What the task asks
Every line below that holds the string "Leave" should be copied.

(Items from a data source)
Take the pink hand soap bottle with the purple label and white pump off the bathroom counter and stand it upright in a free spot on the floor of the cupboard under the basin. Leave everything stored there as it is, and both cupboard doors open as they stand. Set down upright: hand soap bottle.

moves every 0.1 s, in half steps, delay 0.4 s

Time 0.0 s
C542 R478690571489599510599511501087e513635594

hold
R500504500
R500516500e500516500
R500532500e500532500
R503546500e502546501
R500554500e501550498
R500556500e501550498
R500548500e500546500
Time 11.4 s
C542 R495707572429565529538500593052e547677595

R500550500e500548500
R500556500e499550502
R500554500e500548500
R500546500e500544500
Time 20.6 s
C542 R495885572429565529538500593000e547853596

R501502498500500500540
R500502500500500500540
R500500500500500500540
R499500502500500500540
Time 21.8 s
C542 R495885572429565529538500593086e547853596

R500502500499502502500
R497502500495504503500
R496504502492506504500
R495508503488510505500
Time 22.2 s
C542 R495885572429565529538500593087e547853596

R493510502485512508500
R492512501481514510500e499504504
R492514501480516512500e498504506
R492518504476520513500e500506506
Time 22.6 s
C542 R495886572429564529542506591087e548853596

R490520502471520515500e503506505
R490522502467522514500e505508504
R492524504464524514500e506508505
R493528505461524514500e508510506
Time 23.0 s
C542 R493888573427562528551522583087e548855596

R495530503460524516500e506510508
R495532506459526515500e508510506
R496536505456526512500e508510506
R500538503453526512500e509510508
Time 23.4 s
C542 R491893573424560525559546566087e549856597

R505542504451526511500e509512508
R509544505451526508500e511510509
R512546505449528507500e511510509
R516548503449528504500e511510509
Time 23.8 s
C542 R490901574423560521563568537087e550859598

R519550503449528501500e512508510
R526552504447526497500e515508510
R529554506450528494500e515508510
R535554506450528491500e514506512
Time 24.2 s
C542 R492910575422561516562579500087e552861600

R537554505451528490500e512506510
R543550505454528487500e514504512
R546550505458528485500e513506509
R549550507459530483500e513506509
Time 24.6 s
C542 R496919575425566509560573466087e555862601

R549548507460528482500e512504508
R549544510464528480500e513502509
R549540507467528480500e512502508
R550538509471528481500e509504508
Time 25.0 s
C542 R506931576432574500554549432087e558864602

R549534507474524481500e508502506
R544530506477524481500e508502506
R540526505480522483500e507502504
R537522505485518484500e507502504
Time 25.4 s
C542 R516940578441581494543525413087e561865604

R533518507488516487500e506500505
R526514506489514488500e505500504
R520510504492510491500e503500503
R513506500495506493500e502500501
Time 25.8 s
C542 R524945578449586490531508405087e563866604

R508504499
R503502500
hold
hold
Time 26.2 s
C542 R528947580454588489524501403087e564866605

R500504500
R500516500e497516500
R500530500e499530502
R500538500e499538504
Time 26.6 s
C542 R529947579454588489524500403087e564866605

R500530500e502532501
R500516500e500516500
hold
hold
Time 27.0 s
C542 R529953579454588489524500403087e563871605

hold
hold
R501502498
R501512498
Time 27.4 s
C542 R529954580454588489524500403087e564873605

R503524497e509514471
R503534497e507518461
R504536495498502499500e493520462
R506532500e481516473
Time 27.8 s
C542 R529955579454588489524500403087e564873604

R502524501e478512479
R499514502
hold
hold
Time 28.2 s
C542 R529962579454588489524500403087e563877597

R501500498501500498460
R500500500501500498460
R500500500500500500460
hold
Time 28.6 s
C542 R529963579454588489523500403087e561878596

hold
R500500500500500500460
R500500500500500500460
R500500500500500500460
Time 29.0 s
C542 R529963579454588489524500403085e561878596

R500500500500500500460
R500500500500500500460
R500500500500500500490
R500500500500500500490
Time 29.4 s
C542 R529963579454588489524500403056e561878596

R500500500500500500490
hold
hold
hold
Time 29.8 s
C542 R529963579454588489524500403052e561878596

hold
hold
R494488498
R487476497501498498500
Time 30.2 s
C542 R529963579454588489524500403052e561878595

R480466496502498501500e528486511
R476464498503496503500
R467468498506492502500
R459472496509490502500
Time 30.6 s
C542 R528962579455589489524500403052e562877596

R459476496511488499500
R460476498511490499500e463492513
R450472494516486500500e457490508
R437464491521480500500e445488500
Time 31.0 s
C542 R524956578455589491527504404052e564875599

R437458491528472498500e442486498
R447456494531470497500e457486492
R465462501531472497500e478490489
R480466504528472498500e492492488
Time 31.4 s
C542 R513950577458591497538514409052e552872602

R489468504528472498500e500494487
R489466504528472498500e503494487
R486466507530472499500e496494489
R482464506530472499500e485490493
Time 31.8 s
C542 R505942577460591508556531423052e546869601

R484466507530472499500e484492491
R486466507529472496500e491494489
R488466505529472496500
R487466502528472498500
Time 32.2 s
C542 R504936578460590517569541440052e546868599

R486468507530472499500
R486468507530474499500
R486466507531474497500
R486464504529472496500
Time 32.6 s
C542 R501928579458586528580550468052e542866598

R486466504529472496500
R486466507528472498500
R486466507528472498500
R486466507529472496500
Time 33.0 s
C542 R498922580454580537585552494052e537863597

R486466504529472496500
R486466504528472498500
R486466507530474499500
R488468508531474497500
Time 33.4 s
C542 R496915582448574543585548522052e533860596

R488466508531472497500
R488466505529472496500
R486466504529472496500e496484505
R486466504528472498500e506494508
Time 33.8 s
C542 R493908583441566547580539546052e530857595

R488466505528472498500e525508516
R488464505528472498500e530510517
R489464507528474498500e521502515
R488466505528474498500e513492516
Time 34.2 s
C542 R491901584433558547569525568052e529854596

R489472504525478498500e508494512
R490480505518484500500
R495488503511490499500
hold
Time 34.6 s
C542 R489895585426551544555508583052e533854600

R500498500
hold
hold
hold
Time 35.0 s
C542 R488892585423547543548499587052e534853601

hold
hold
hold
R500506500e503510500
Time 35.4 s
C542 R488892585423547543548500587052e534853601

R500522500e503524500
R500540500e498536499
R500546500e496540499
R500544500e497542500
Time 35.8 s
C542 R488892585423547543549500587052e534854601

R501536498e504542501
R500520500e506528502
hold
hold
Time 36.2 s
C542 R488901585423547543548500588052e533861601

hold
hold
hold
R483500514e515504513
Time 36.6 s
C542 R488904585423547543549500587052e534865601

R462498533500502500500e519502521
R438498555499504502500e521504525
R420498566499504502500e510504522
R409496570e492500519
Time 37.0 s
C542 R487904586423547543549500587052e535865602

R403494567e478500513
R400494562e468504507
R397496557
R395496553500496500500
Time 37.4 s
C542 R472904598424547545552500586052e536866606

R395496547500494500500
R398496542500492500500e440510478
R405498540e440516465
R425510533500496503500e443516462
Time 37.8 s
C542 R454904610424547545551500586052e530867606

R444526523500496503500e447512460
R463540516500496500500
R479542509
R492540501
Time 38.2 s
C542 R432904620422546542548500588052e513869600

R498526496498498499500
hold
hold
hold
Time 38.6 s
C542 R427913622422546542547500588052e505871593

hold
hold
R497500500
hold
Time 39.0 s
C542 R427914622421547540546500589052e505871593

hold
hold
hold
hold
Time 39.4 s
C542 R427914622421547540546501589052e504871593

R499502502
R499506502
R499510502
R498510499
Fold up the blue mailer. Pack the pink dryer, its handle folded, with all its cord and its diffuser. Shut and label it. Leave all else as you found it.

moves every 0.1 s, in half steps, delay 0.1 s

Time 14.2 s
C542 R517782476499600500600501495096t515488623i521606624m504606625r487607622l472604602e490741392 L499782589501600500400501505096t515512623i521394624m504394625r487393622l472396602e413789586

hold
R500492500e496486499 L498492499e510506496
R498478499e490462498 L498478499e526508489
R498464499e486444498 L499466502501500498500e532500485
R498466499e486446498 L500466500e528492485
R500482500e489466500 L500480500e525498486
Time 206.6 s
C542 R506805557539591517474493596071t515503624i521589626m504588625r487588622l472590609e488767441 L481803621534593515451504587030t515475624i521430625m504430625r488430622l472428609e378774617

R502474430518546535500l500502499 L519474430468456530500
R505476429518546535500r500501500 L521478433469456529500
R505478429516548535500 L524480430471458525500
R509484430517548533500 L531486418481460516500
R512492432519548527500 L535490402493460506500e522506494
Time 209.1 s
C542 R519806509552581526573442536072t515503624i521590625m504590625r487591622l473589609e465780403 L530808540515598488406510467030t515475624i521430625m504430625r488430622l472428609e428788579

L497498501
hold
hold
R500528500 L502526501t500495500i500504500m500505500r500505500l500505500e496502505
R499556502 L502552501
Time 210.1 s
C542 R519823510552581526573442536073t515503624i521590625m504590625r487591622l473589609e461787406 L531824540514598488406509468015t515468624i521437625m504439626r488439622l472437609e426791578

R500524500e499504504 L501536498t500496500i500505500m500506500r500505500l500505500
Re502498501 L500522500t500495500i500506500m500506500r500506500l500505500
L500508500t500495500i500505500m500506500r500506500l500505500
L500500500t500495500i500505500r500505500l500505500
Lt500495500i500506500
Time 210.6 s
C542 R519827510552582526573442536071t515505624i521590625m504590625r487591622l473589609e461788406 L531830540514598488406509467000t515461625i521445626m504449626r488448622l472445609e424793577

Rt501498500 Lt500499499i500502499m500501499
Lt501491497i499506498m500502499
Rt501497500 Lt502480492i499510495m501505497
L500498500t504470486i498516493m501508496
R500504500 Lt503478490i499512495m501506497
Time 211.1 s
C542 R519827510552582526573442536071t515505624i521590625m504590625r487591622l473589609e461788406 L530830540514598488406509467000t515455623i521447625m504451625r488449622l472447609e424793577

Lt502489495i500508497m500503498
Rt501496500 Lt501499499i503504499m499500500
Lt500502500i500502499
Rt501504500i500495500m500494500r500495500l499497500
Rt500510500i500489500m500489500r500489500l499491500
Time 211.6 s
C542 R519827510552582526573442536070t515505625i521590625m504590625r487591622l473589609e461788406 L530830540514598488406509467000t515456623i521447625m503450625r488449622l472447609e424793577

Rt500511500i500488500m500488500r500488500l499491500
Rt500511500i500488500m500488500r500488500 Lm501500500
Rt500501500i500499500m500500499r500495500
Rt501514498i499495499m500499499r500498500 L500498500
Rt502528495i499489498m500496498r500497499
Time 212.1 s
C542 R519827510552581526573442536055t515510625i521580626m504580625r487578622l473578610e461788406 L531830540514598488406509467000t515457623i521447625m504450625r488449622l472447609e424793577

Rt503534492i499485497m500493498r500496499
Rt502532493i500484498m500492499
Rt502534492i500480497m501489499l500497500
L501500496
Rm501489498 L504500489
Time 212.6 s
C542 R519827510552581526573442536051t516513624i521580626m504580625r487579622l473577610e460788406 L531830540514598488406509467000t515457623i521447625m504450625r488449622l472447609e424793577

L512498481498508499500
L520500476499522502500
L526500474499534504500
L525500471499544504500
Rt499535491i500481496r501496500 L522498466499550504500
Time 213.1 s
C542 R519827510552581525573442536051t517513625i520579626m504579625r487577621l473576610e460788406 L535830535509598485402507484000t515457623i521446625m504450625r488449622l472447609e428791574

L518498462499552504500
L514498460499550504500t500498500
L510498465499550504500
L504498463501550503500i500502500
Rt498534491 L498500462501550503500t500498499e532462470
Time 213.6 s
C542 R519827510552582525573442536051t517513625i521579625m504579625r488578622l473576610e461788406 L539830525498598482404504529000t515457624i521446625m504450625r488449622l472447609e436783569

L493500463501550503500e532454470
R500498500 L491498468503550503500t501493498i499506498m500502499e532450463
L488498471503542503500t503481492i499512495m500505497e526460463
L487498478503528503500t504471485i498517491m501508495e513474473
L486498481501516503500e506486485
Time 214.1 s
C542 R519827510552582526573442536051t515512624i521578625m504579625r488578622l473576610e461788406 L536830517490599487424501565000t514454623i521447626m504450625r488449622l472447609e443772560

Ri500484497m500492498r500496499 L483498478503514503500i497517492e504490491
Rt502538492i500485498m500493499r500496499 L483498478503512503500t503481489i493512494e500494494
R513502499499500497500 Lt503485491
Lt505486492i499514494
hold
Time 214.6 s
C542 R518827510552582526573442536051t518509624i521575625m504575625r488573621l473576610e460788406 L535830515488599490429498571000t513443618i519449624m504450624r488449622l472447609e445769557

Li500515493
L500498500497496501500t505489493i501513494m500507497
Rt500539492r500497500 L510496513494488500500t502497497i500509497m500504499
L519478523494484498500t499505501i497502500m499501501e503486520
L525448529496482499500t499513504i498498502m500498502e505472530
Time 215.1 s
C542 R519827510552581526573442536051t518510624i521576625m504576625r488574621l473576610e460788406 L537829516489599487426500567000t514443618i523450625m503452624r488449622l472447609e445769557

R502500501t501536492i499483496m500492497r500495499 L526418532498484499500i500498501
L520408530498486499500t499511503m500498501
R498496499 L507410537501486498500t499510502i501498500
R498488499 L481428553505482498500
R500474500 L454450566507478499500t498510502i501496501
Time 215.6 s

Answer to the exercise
Take the pink hand soap bottle with the purple label and white pump off the bathroom counter and stand it upright in a free spot on the floor of the cupboard under the basin. Leave everything stored there as it is, and both cupboard doors open as they stand. Set down upright: hand soap bottle.
Fold up the blue mailer. Pack the pink dryer, its handle folded, with all its cord and its diffuser. Shut and label it. Leave all else as you found it.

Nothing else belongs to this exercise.